Валентина Осеева - Васек Трубачев и его товарищи (книга 2)
— Ну добре, хлопче! Так — не так, а к утру машина будет. Пойдем сейчас до моей хаты. Там я распорядился, чтоб нам жинка повечерять приготовила, бо такая перепалка, що некогда и поесть. Пошли! Берите свое имущество! Где оно есть?
Он ухватил рюкзак и потащил за собой ошеломленного Сергея Николаевича через двор к маленькой белой хате с железной крышей. Во дворе было темно, где-то нетерпеливо мычала корова, из ворот выезжал трактор.
— Ну як? Починился? Живо давай! Чтоб у меня к завтрему зерно в мешках было! — крикнул в темноту Мирон Дмитриевич, толкая дверь хаты и пропуская вперед учителя.
Хата была маленькая, уютная.
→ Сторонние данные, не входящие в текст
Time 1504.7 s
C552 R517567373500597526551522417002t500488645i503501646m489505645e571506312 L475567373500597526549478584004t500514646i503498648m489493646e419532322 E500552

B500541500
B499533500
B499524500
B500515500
Посередине стоял добела выскобленный стол, по бокам — табуретки. У стены на широкой никелированной кровати спали ребята. С двух сторон сползали с подушек кудрявые темные головы и торчали из-под одеяла маленькие босые ноги.
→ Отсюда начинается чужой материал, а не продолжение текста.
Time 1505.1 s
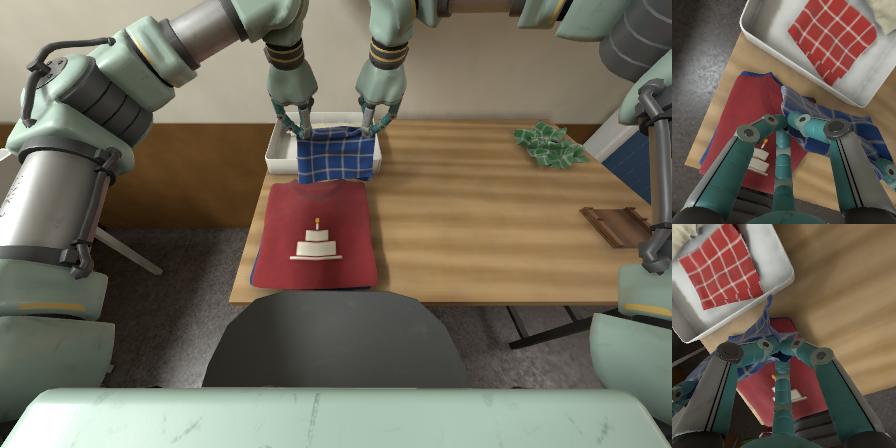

— Мала куча! — добродушно усмехнулся Мирон Дмитриевич, указывая на них учителю. — Ну, садитесь, будьте гостем! Он придвинул к столу табуретку и заглянул в сени:
— Ульяна!
Ульяна не откликнулась. За нее ответил с кровати детский голос:
— Мама во дворе корову доит.
— Давно пошла? — спросил Мирон Дмитриевич.
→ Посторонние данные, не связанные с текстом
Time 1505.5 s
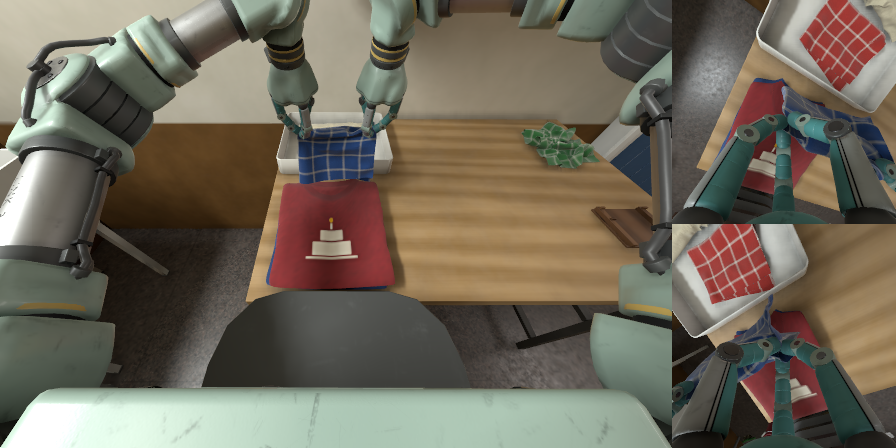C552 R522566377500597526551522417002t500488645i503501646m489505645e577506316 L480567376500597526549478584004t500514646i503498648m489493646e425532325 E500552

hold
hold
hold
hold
— Давно. Зараз придет, — сонно отозвалась девочка.
Она, видимо, привыкла к чужим людям и, не обращая внимания на Сергея Николаевича, отвернулась к стене и уткнулась лицом в подушку.
Мирон Дмитриевич стал собирать на стол. Вытащил из стенного шкафа тарелку с селедкой, очистил луковицу, порезал ее большими кружками, достал хлеб.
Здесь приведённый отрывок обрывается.